Ia menambahkan, potensi bencana akibat kejadian ekterm, mulai dari Desember, Januari, Februari; banjir, longsor dan gelombang tinggi. Maret, April, Mei; puting beliung, angin dan ujan es. Juni, Juli, Agustus; kekeringan, karhulta dan gelombang tinggi. September, Oktober, November; puting beliung, petir, hujan es, hujan lebat sporadis disertai, kilat petir angin kencang. Karena itu, kontribusi yang dilakukan masyarakat, pemerintah Desa, organisasi, kelompok di Komunitas (CSO), kelompok perempuan, tani, petani, disabilitas, kelompok muda dan lansia melakukan pembelajaran.”Diskusi bersama masyarakat dan kelompok petani di Desa tentang potensi dan kerentanan wilayah terkait isu perubahan iklim, kebijakan program dan anggaran Desa yang pro iklim,” ujarnya.
Selain itu, kata dia, adaptasi terhadap perubahan iklim ini sangat penting. Dia menyebut, struktur arah kebijakan adaptasi perubahan iklim dan bencana dalam RPJMN 2023/2024, “Mulai dari peningkatan kualitas lingkungan hidup (PP1), peningkatan ketahanan bencana dan iklim (PP2) dan pembangunan rendah karbon (PP3),” ungkapnya.
Kata dia, 30% anggaran Desa Kidang itu memang sudah mengarah kepada pembangunan rendah emisi.
“Mulai dari program jalan usaha tani, pelatihan teknologi tepat guna pertanian dan peternakan, posyandu, bumil, balita, lansia, pemberdayaan perempuan dan penanggulan bencana darurat mendadak,” pungkasnya.

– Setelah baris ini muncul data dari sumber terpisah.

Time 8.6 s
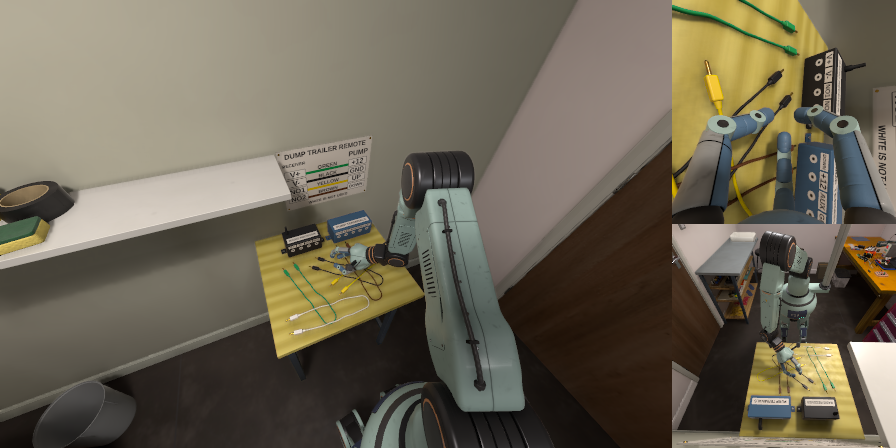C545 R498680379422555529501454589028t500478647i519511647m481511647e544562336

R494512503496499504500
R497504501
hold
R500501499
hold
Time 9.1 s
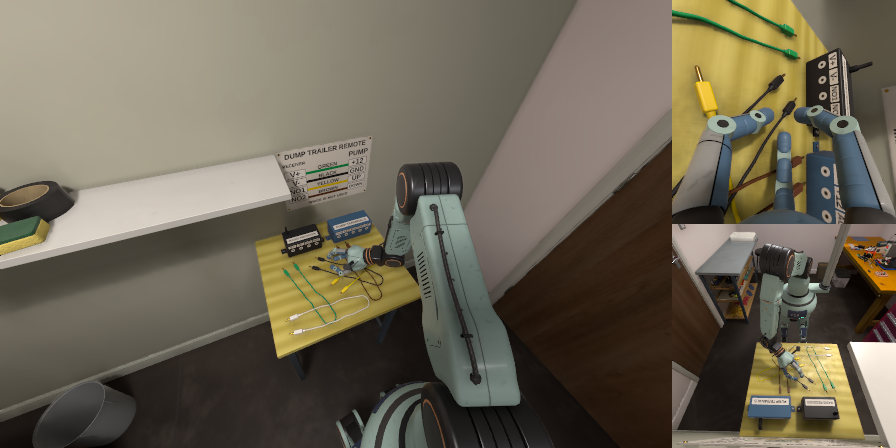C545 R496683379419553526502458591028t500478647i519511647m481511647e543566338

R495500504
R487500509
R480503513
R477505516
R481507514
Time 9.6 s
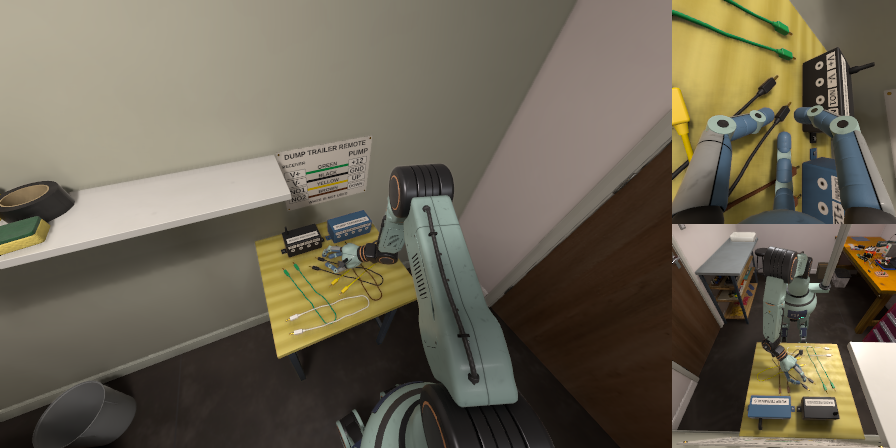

Sementara itu, Kepala Desa Kidang, Tarnadi, sangat berterima kasih kepada teman-teman NGO, karena untuk memberikan pemahaman kepada masyarakat, terkadang kalau kita pemerintah Desa tidak bisa diterima, terutama untuk pencegahan terkait informasi dampak dan apa saja yang menyebabkan terjadinya perubahan iklim yang dari awal sangat kita harapkan. Paling tidak dari kegiatan ini, sudah ada output.”Outputnya, apa yang menjadi keluhan mendasar dari masyarakat itu bisa menjadi pertimbangan dari pemerintah di atas untuk menggelontorkan program tindaklanjutnya baik itu seperti pembangunan atau perbaikan saluran Sungai, Irigasi dan itu jumlah anggarannya milyaran, jadi kita berharap kepada pemerintah pusat,” tutupnya.
(s).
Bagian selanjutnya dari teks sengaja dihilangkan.